Type III Hypersensitivity: Immune complex mediated hypersensitivity
When a huge amount of antigen enters into the body, the body produces higher concentrations of antibodies. These antigens and antibodies combine together to form insoluble complex called immune complex. These complexes are not completely removed by macrophages.
These get attached to minute capillaries of tissues and organs such as kidneys, lung and skin (Figure 11.9). These antigen-antibody complexes activate the classical complement pathway leading to vasodilation. The complement proteins and antigen-antibody complexes attract leucocytes to the area. The leukocytes discharge their killing agents and promote massive inflammation. This can lead to tissue death and haemorrhage.
It was first observed by Arthus. It is a local immune complex reaction occurring in the skin. Horse serum and egg albumin are the antigens that induce the arthus reaction. It is characterized by erythema, induration, oedema, haemorrhage and necrosis. This reaction occurs when antibody is found in excess. It appears in 2-8 hours after injection and persists for about 12-24 hours (Table 11.1).
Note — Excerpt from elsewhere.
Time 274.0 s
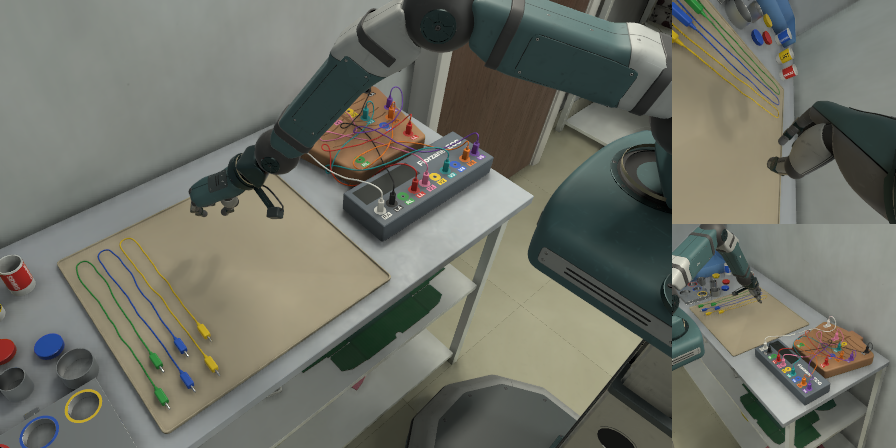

Table 11.1: Difference between Immediate Hypersensitivity and Delayed Hypersensitivity
|1. It appears and disappers rapidly||1. It appears slowly and last longer.|
|2. It is induced by antigens or haptens by any route||2. Induced by infection, injection of antigen intra dermally or with adjuvants of by skin contact.|
|3. The reaction is antibody mediated B-cell response||3. The reaction is T-cell mediated response.|
|4. Passive transfer is possible with serum||4. Cannot be transferred with serum but can be transferred by lymphocytes|
|5. Desensitization is easy, but does not last long||5. Desensitization is difficult but long lasting.|
It is often called as delayed hypersensitivity reaction as the reaction takes two to three days to develop. Type IV hypersensitivity is involved in the pathogenesis of many autoimmune and infectious diseases such as tuberculosis and leprosy. T lymphocytes, monocytes and macrophages are involved in the reaction. Cytotoxic T Cells cause direct damage whereas the T helper cells secrete cytokines and activate monocytes and macrophages and cause the bulk damage (Figure 11.10).
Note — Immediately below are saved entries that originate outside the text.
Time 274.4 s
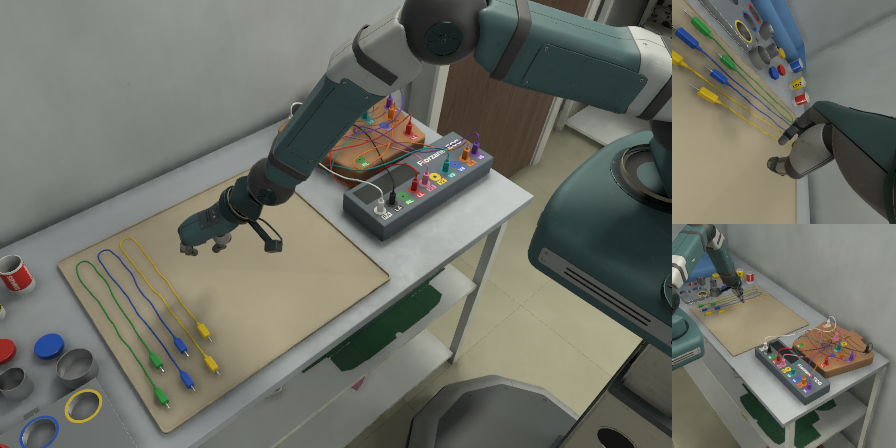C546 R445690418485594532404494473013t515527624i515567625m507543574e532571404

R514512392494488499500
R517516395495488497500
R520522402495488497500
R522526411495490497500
Type IV hypersensitivity: Cell Mediated Delayed Hypersensitivity
Tuberculin reaction (Mantoux Reaction)
When a small dose of tuberculin is injected intra dermally in an individual already having tubercle bacilli, the reaction occurs. It is due to the interaction of sensitized T cell and tubercle bacterium. The reaction is manifested on the skin very late only after 48-72 hours.